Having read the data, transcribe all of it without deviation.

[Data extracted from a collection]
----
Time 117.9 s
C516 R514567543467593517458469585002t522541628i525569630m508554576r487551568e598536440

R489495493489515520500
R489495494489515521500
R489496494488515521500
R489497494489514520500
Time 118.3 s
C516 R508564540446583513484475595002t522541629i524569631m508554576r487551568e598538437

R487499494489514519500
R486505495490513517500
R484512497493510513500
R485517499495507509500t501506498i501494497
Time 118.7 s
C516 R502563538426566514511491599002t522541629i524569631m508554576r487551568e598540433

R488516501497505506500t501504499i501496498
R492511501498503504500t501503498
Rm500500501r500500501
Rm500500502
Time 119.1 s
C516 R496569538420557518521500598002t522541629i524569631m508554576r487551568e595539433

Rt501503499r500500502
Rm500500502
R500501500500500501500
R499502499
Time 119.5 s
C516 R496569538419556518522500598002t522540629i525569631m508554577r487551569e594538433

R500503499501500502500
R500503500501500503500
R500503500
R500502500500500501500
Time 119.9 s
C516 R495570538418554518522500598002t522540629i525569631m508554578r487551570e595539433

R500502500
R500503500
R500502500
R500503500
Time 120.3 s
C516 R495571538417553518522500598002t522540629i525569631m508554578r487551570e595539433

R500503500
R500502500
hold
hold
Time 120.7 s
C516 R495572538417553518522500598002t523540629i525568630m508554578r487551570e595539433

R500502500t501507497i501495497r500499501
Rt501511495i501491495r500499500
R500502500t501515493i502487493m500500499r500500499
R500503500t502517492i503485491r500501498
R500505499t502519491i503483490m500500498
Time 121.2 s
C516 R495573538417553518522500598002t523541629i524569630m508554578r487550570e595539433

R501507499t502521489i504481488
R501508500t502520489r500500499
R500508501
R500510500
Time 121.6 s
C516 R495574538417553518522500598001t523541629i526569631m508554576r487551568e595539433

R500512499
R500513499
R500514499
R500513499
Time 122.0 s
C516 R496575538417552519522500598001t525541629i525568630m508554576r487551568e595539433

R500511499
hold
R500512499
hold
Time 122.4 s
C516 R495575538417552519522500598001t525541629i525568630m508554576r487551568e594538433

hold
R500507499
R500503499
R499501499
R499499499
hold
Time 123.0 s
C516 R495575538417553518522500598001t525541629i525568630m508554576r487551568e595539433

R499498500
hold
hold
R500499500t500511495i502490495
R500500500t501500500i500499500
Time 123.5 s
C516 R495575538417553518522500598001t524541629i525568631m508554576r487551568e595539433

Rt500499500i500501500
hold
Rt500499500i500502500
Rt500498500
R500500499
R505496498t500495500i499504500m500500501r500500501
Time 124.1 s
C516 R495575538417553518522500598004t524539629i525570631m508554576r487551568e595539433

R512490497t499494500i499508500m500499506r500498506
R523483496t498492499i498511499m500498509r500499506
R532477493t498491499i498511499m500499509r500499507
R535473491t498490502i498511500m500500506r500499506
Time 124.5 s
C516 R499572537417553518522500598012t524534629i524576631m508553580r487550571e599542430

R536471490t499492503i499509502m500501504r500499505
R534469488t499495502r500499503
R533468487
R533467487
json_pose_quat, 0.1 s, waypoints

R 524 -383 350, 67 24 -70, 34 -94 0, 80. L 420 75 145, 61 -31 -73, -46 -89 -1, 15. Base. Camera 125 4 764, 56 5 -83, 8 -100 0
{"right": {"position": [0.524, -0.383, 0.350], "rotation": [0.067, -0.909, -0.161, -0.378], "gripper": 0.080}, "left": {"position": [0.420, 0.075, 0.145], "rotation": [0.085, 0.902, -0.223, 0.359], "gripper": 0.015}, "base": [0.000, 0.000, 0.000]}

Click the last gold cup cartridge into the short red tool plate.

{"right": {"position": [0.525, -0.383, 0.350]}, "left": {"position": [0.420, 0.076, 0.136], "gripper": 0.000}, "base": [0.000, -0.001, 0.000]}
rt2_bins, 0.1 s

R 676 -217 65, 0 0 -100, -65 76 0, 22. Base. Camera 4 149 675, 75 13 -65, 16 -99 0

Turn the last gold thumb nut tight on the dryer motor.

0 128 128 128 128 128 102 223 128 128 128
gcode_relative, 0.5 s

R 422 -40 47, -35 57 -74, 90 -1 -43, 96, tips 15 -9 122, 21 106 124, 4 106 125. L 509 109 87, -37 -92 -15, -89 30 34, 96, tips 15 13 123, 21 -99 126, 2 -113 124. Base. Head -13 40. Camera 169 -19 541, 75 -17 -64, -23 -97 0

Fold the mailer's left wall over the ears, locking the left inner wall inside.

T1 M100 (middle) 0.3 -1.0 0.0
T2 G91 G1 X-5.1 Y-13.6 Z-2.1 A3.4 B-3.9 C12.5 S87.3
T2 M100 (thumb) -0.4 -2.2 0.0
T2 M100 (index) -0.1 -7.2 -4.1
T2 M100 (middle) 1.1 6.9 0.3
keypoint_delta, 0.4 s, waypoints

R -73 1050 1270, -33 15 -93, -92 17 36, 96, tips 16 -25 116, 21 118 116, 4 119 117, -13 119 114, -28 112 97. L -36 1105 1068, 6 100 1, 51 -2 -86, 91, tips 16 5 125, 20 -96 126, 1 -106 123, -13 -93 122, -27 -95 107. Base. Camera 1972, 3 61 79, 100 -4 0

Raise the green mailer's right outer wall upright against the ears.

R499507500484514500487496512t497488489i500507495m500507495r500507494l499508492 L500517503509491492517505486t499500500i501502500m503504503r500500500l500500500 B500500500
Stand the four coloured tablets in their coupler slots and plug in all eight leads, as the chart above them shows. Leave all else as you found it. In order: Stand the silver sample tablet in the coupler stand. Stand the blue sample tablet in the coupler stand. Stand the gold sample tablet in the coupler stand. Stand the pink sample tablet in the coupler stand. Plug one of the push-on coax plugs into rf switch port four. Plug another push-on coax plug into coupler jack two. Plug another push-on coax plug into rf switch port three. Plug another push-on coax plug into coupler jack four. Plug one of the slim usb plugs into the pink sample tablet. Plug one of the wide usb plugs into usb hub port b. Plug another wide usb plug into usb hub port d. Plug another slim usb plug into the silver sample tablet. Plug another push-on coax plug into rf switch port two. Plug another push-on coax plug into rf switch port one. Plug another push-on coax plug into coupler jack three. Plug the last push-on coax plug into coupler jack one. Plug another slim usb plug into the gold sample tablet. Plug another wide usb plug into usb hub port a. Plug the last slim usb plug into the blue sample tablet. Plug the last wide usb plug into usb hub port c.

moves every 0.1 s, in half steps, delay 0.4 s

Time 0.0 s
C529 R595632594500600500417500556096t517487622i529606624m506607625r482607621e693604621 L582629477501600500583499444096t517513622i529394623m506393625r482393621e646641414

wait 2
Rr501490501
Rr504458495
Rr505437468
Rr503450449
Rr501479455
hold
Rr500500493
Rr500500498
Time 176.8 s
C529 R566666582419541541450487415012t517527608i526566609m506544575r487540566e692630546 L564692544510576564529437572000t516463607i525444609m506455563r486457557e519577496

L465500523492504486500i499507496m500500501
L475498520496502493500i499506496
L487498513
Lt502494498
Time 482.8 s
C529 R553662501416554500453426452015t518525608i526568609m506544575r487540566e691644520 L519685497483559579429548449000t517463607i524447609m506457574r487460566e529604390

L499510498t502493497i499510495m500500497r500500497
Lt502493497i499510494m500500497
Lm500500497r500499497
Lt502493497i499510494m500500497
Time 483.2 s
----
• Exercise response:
Time 117.9 s
C516 R514567543467593517458469585002t522541628i525569630m508554576r487551568e598536440

R489495493489515520500
R489495494489515521500
R489496494488515521500
R489497494489514520500
Time 118.3 s
C516 R508564540446583513484475595002t522541629i524569631m508554576r487551568e598538437

R487499494489514519500
R486505495490513517500
R484512497493510513500
R485517499495507509500t501506498i501494497
Time 118.7 s
C516 R502563538426566514511491599002t522541629i524569631m508554576r487551568e598540433

R488516501497505506500t501504499i501496498
R492511501498503504500t501503498
Rm500500501r500500501
Rm500500502
Time 119.1 s
C516 R496569538420557518521500598002t522541629i524569631m508554576r487551568e595539433

Rt501503499r500500502
Rm500500502
R500501500500500501500
R499502499
Time 119.5 s
C516 R496569538419556518522500598002t522540629i525569631m508554577r487551569e594538433

R500503499501500502500
R500503500501500503500
R500503500
R500502500500500501500
Time 119.9 s
C516 R495570538418554518522500598002t522540629i525569631m508554578r487551570e595539433

R500502500
R500503500
R500502500
R500503500
Time 120.3 s
C516 R495571538417553518522500598002t522540629i525569631m508554578r487551570e595539433

R500503500
R500502500
hold
hold
Time 120.7 s
C516 R495572538417553518522500598002t523540629i525568630m508554578r487551570e595539433

R500502500t501507497i501495497r500499501
Rt501511495i501491495r500499500
R500502500t501515493i502487493m500500499r500500499
R500503500t502517492i503485491r500501498
R500505499t502519491i503483490m500500498
Time 121.2 s
C516 R495573538417553518522500598002t523541629i524569630m508554578r487550570e595539433

R501507499t502521489i504481488
R501508500t502520489r500500499
R500508501
R500510500
Time 121.6 s
C516 R495574538417553518522500598001t523541629i526569631m508554576r487551568e595539433

R500512499
R500513499
R500514499
R500513499
Time 122.0 s
C516 R496575538417552519522500598001t525541629i525568630m508554576r487551568e595539433

R500511499
hold
R500512499
hold
Time 122.4 s
C516 R495575538417552519522500598001t525541629i525568630m508554576r487551568e594538433

hold
R500507499
R500503499
R499501499
R499499499
hold
Time 123.0 s
C516 R495575538417553518522500598001t525541629i525568630m508554576r487551568e595539433

R499498500
hold
hold
R500499500t500511495i502490495
R500500500t501500500i500499500
Time 123.5 s
C516 R495575538417553518522500598001t524541629i525568631m508554576r487551568e595539433

Rt500499500i500501500
hold
Rt500499500i500502500
Rt500498500
R500500499
R505496498t500495500i499504500m500500501r500500501
Time 124.1 s
C516 R495575538417553518522500598004t524539629i525570631m508554576r487551568e595539433

R512490497t499494500i499508500m500499506r500498506
R523483496t498492499i498511499m500498509r500499506
R532477493t498491499i498511499m500499509r500499507
R535473491t498490502i498511500m500500506r500499506
Time 124.5 s
C516 R499572537417553518522500598012t524534629i524576631m508553580r487550571e599542430

R536471490t499492503i499509502m500501504r500499505
R534469488t499495502r500499503
R533468487
R533467487
json_pose_quat, 0.1 s, waypoints

R 524 -383 350, 67 24 -70, 34 -94 0, 80. L 420 75 145, 61 -31 -73, -46 -89 -1, 15. Base. Camera 125 4 764, 56 5 -83, 8 -100 0
{"right": {"position": [0.524, -0.383, 0.350], "rotation": [0.067, -0.909, -0.161, -0.378], "gripper": 0.080}, "left": {"position": [0.420, 0.075, 0.145], "rotation": [0.085, 0.902, -0.223, 0.359], "gripper": 0.015}, "base": [0.000, 0.000, 0.000]}

Click the last gold cup cartridge into the short red tool plate.

{"right": {"position": [0.525, -0.383, 0.350]}, "left": {"position": [0.420, 0.076, 0.136], "gripper": 0.000}, "base": [0.000, -0.001, 0.000]}
rt2_bins, 0.1 s

R 676 -217 65, 0 0 -100, -65 76 0, 22. Base. Camera 4 149 675, 75 13 -65, 16 -99 0

Turn the last gold thumb nut tight on the dryer motor.

0 128 128 128 128 128 102 223 128 128 128
gcode_relative, 0.5 s

R 422 -40 47, -35 57 -74, 90 -1 -43, 96, tips 15 -9 122, 21 106 124, 4 106 125. L 509 109 87, -37 -92 -15, -89 30 34, 96, tips 15 13 123, 21 -99 126, 2 -113 124. Base. Head -13 40. Camera 169 -19 541, 75 -17 -64, -23 -97 0

Fold the mailer's left wall over the ears, locking the left inner wall inside.

T1 M100 (middle) 0.3 -1.0 0.0
T2 G91 G1 X-5.1 Y-13.6 Z-2.1 A3.4 B-3.9 C12.5 S87.3
T2 M100 (thumb) -0.4 -2.2 0.0
T2 M100 (index) -0.1 -7.2 -4.1
T2 M100 (middle) 1.1 6.9 0.3
keypoint_delta, 0.4 s, waypoints

R -73 1050 1270, -33 15 -93, -92 17 36, 96, tips 16 -25 116, 21 118 116, 4 119 117, -13 119 114, -28 112 97. L -36 1105 1068, 6 100 1, 51 -2 -86, 91, tips 16 5 125, 20 -96 126, 1 -106 123, -13 -93 122, -27 -95 107. Base. Camera 1972, 3 61 79, 100 -4 0

Raise the green mailer's right outer wall upright against the ears.

R499507500484514500487496512t497488489i500507495m500507495r500507494l499508492 L500517503509491492517505486t499500500i501502500m503504503r500500500l500500500 B500500500
Stand the four coloured tablets in their coupler slots and plug in all eight leads, as the chart above them shows. Leave all else as you found it. In order: Stand the silver sample tablet in the coupler stand. Stand the blue sample tablet in the coupler stand. Stand the gold sample tablet in the coupler stand. Stand the pink sample tablet in the coupler stand. Plug one of the push-on coax plugs into rf switch port four. Plug another push-on coax plug into coupler jack two. Plug another push-on coax plug into rf switch port three. Plug another push-on coax plug into coupler jack four. Plug one of the slim usb plugs into the pink sample tablet. Plug one of the wide usb plugs into usb hub port b. Plug another wide usb plug into usb hub port d. Plug another slim usb plug into the silver sample tablet. Plug another push-on coax plug into rf switch port two. Plug another push-on coax plug into rf switch port one. Plug another push-on coax plug into coupler jack three. Plug the last push-on coax plug into coupler jack one. Plug another slim usb plug into the gold sample tablet. Plug another wide usb plug into usb hub port a. Plug the last slim usb plug into the blue sample tablet. Plug the last wide usb plug into usb hub port c.

moves every 0.1 s, in half steps, delay 0.4 s

Time 0.0 s
C529 R595632594500600500417500556096t517487622i529606624m506607625r482607621e693604621 L582629477501600500583499444096t517513622i529394623m506393625r482393621e646641414

wait 2
Rr501490501
Rr504458495
Rr505437468
Rr503450449
Rr501479455
hold
Rr500500493
Rr500500498
Time 176.8 s
C529 R566666582419541541450487415012t517527608i526566609m506544575r487540566e692630546 L564692544510576564529437572000t516463607i525444609m506455563r486457557e519577496

L465500523492504486500i499507496m500500501
L475498520496502493500i499506496
L487498513
Lt502494498
Time 482.8 s
C529 R553662501416554500453426452015t518525608i526568609m506544575r487540566e691644520 L519685497483559579429548449000t517463607i524447609m506457574r487460566e529604390

L499510498t502493497i499510495m500500497r500500497
Lt502493497i499510494m500500497
Lm500500497r500499497
Lt502493497i499510494m500500497
Time 483.2 s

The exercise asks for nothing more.